El hedonismo, que estupendo y que maravilloso es, cómo me gusta. Siempre he sido alguien a quien no le amarga un dulce y que siempre que tiene ocasión disfruta, pierde el tiempo y observa y vive las cosas bonitas, ricas, perfumadas, agradables, divertidas, suaves, y en definitiva, buenas. Es por eso por lo que tengo pensado hablaros de todas ellas. Y por empezar con algo atípico, os hablaré de la luz, o si os gusta más de las imágenes de postal que esta crea.

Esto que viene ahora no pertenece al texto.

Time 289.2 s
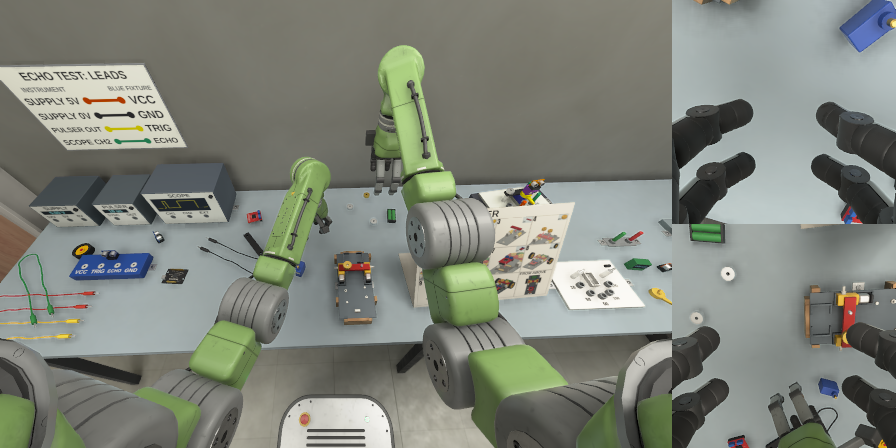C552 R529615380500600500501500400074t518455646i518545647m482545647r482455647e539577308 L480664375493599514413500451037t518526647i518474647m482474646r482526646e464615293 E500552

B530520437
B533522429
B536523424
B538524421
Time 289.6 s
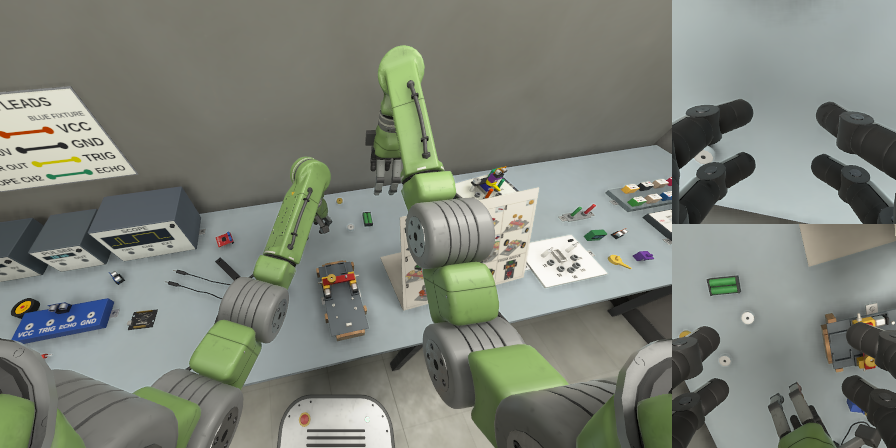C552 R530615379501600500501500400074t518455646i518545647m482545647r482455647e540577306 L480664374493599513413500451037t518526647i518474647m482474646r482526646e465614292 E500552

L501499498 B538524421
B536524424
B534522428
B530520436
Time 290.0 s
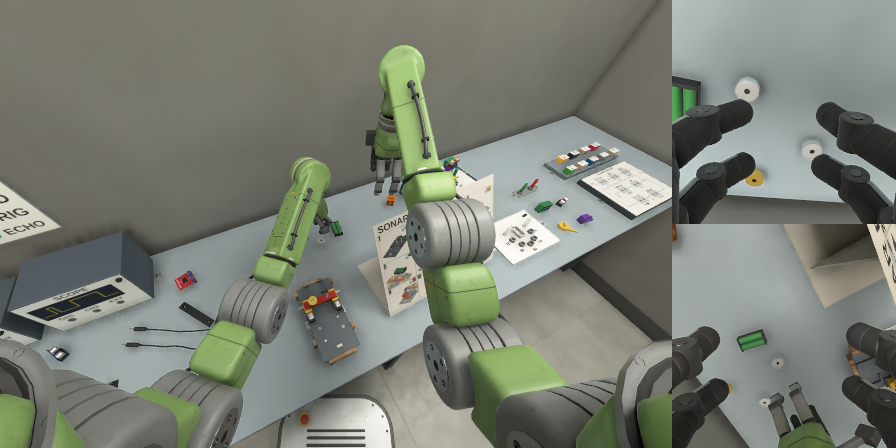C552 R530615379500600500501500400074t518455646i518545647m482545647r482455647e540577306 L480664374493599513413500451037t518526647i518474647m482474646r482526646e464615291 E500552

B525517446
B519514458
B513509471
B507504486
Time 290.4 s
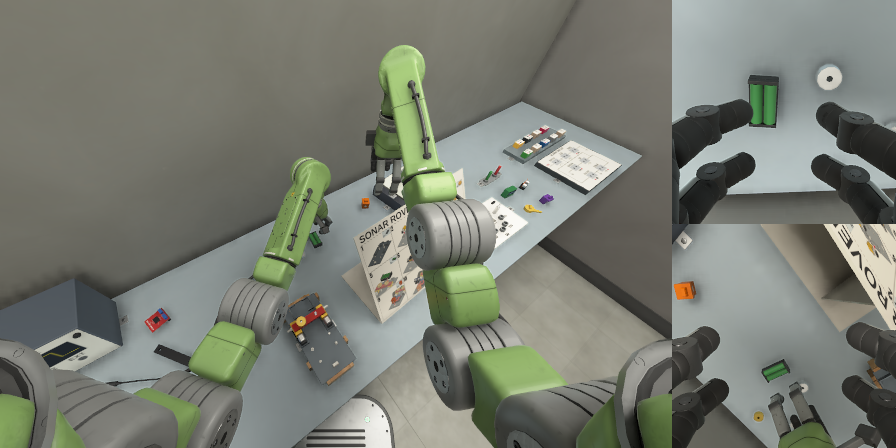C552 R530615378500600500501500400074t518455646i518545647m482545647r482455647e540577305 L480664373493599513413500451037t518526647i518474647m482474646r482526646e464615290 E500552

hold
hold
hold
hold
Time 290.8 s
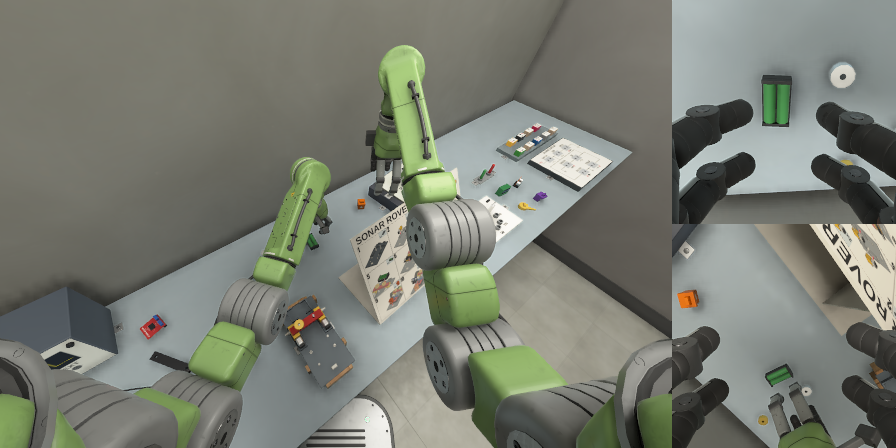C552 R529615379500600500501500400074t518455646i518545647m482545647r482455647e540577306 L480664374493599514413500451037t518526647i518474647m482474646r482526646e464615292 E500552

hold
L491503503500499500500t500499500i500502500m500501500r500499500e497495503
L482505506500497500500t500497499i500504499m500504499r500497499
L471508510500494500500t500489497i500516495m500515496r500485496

Tengo la suerte de vivir mirando la belleza de las montañas, los pueblos y los embalses. Sus atardeceres, sus amaneceres, sus nubes, sus nieves, sus fuegos artificiales y sus luces nocturnas. Todo visto desde la lejanía, desde las alturas, como tocado por el dedo de ese Dios en el que no creo.

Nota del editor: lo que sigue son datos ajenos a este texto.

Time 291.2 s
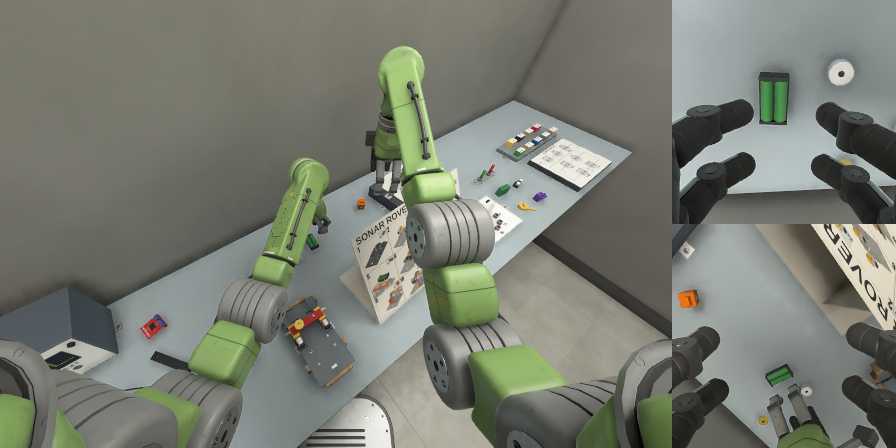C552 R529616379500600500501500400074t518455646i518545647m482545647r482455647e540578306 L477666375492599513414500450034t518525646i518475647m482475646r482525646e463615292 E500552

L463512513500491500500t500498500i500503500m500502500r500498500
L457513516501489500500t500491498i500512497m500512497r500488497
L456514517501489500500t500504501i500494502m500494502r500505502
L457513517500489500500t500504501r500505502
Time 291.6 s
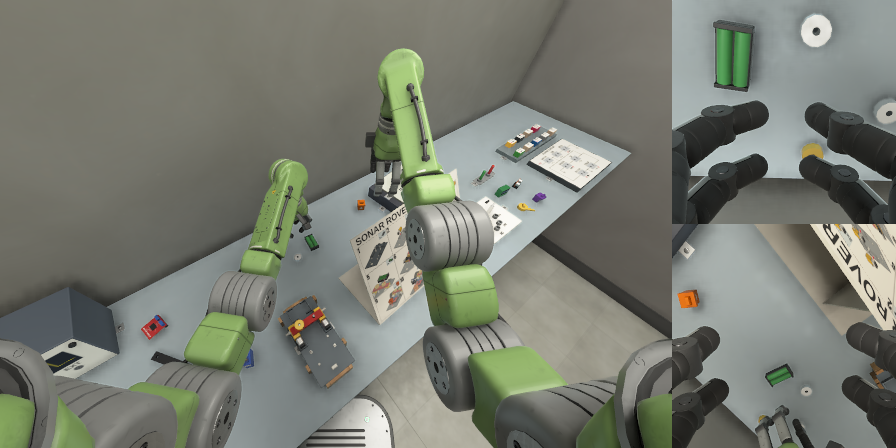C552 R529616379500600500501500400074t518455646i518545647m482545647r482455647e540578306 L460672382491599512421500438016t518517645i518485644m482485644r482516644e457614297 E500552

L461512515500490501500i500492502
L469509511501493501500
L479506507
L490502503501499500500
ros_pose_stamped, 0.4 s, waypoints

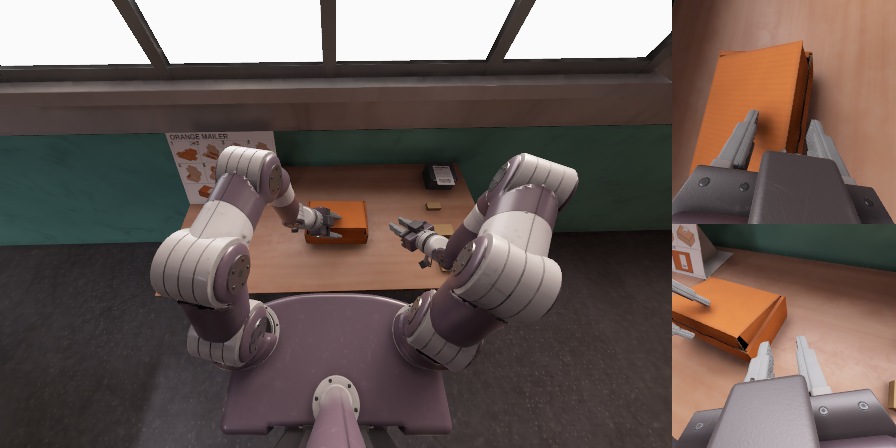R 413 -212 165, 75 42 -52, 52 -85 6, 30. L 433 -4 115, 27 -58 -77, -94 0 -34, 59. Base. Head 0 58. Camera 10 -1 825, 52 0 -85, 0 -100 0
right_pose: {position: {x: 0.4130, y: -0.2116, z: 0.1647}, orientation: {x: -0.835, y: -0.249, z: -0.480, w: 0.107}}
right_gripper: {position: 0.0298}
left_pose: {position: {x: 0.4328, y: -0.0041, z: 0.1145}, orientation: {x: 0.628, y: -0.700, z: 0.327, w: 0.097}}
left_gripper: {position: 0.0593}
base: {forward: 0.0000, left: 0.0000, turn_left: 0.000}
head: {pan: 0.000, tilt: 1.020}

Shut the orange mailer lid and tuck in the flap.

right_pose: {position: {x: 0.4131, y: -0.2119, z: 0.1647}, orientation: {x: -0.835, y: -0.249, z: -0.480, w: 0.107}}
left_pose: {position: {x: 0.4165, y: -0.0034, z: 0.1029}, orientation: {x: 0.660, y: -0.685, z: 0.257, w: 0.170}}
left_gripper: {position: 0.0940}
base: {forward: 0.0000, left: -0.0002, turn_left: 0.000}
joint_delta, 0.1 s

Rayos de sol que se abren paso entre las nubes, creando luz entre las sombras. Pueblos cuyas luces tintinean en medio de la oscura noche, como parte del grupo de estrellas que los cubren. El sol, que al esconderse entre las montañas, tiñe todo de rojo, rosa, naranja y amarillo, dejando el cielo como el arco iris que tantas veces aparece cuando la lluvia y el sol se ponen de acuerdo. Y si miras arriba, ves como el día se convierte en noche, y como la mitad del cielo es azul oscuro, profundo y tenebroso, y la otra mitad, aún brilla en la claridad. El reflejo de las nubes en el agua y el del sol en la nieve, que crea una sensación cristalina y luminosa. Todo eso está delante de mi (y de todos si queremos verlo), y aunque muchas veces trato de capturarlo en mi objetivo, no siempre lo consigo, porque la luz, el brillo y la proporción que están viendo mis ojos, es claramente inalcanzable, incapturable e irreproducible. Siempre quedará guardarlo en la memoria.